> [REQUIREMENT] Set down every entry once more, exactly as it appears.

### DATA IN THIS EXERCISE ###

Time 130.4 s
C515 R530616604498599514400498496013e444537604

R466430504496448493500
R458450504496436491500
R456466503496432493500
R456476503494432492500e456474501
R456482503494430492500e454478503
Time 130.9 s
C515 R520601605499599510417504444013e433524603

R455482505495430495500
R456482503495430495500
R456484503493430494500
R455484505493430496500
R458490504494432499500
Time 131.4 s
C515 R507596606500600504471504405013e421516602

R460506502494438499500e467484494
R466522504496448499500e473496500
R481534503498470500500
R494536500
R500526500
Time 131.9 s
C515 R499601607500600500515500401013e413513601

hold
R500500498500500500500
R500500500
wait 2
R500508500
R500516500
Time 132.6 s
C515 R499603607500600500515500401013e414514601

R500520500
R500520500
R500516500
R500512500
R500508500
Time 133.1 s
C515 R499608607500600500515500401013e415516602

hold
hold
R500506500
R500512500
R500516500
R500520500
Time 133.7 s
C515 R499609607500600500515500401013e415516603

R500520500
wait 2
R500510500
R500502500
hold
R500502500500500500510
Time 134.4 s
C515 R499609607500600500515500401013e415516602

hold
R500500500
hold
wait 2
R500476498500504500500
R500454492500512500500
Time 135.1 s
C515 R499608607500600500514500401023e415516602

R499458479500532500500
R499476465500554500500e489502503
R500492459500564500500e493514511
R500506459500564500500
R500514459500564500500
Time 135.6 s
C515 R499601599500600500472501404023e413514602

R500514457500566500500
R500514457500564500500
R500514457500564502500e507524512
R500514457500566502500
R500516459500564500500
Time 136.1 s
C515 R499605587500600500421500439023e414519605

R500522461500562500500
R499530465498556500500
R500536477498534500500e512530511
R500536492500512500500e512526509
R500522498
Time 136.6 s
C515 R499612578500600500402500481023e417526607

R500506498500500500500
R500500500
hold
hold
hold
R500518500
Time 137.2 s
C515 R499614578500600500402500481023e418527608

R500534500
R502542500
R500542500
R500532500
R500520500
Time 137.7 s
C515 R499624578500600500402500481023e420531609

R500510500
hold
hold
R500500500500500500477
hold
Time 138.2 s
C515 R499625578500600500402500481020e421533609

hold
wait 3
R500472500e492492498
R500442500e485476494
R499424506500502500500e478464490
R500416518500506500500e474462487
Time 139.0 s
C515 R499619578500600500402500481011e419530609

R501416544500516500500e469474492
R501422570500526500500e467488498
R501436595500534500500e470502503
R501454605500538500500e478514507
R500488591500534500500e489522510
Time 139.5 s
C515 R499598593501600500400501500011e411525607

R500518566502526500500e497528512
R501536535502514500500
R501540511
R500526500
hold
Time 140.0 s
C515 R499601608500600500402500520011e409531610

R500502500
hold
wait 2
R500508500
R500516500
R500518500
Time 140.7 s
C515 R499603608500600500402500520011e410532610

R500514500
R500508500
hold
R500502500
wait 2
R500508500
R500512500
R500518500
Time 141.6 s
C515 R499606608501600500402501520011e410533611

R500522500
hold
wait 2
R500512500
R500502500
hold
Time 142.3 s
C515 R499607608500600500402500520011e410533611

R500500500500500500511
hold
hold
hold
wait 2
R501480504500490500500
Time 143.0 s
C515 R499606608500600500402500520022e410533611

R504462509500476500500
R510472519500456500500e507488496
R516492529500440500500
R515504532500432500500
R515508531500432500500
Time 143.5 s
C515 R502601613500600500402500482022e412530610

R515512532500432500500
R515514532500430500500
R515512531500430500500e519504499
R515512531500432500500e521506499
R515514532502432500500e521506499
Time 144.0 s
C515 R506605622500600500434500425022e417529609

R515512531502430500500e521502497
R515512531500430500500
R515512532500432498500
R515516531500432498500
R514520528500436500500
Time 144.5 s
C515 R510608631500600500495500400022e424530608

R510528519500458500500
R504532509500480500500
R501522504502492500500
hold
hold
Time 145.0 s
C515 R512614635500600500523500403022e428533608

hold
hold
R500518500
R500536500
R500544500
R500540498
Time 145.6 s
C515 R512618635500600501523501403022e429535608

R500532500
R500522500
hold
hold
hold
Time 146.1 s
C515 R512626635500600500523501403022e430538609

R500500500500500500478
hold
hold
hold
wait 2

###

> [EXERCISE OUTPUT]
Time 130.4 s
C515 R530616604498599514400498496013e444537604

R466430504496448493500
R458450504496436491500
R456466503496432493500
R456476503494432492500e456474501
R456482503494430492500e454478503
Time 130.9 s
C515 R520601605499599510417504444013e433524603

R455482505495430495500
R456482503495430495500
R456484503493430494500
R455484505493430496500
R458490504494432499500
Time 131.4 s
C515 R507596606500600504471504405013e421516602

R460506502494438499500e467484494
R466522504496448499500e473496500
R481534503498470500500
R494536500
R500526500
Time 131.9 s
C515 R499601607500600500515500401013e413513601

hold
R500500498500500500500
R500500500
wait 2
R500508500
R500516500
Time 132.6 s
C515 R499603607500600500515500401013e414514601

R500520500
R500520500
R500516500
R500512500
R500508500
Time 133.1 s
C515 R499608607500600500515500401013e415516602

hold
hold
R500506500
R500512500
R500516500
R500520500
Time 133.7 s
C515 R499609607500600500515500401013e415516603

R500520500
wait 2
R500510500
R500502500
hold
R500502500500500500510
Time 134.4 s
C515 R499609607500600500515500401013e415516602

hold
R500500500
hold
wait 2
R500476498500504500500
R500454492500512500500
Time 135.1 s
C515 R499608607500600500514500401023e415516602

R499458479500532500500
R499476465500554500500e489502503
R500492459500564500500e493514511
R500506459500564500500
R500514459500564500500
Time 135.6 s
C515 R499601599500600500472501404023e413514602

R500514457500566500500
R500514457500564500500
R500514457500564502500e507524512
R500514457500566502500
R500516459500564500500
Time 136.1 s
C515 R499605587500600500421500439023e414519605

R500522461500562500500
R499530465498556500500
R500536477498534500500e512530511
R500536492500512500500e512526509
R500522498
Time 136.6 s
C515 R499612578500600500402500481023e417526607

R500506498500500500500
R500500500
hold
hold
hold
R500518500
Time 137.2 s
C515 R499614578500600500402500481023e418527608

R500534500
R502542500
R500542500
R500532500
R500520500
Time 137.7 s
C515 R499624578500600500402500481023e420531609

R500510500
hold
hold
R500500500500500500477
hold
Time 138.2 s
C515 R499625578500600500402500481020e421533609

hold
wait 3
R500472500e492492498
R500442500e485476494
R499424506500502500500e478464490
R500416518500506500500e474462487
Time 139.0 s
C515 R499619578500600500402500481011e419530609

R501416544500516500500e469474492
R501422570500526500500e467488498
R501436595500534500500e470502503
R501454605500538500500e478514507
R500488591500534500500e489522510
Time 139.5 s
C515 R499598593501600500400501500011e411525607

R500518566502526500500e497528512
R501536535502514500500
R501540511
R500526500
hold
Time 140.0 s
C515 R499601608500600500402500520011e409531610

R500502500
hold
wait 2
R500508500
R500516500
R500518500
Time 140.7 s
C515 R499603608500600500402500520011e410532610

R500514500
R500508500
hold
R500502500
wait 2
R500508500
R500512500
R500518500
Time 141.6 s
C515 R499606608501600500402501520011e410533611

R500522500
hold
wait 2
R500512500
R500502500
hold
Time 142.3 s
C515 R499607608500600500402500520011e410533611

R500500500500500500511
hold
hold
hold
wait 2
R501480504500490500500
Time 143.0 s
C515 R499606608500600500402500520022e410533611

R504462509500476500500
R510472519500456500500e507488496
R516492529500440500500
R515504532500432500500
R515508531500432500500
Time 143.5 s
C515 R502601613500600500402500482022e412530610

R515512532500432500500
R515514532500430500500
R515512531500430500500e519504499
R515512531500432500500e521506499
R515514532502432500500e521506499
Time 144.0 s
C515 R506605622500600500434500425022e417529609

R515512531502430500500e521502497
R515512531500430500500
R515512532500432498500
R515516531500432498500
R514520528500436500500
Time 144.5 s
C515 R510608631500600500495500400022e424530608

R510528519500458500500
R504532509500480500500
R501522504502492500500
hold
hold
Time 145.0 s
C515 R512614635500600500523500403022e428533608

hold
hold
R500518500
R500536500
R500544500
R500540498
Time 145.6 s
C515 R512618635500600501523501403022e429535608

R500532500
R500522500
hold
hold
hold
Time 146.1 s
C515 R512626635500600500523501403022e430538609

R500500500500500500478
hold
hold
hold
wait 2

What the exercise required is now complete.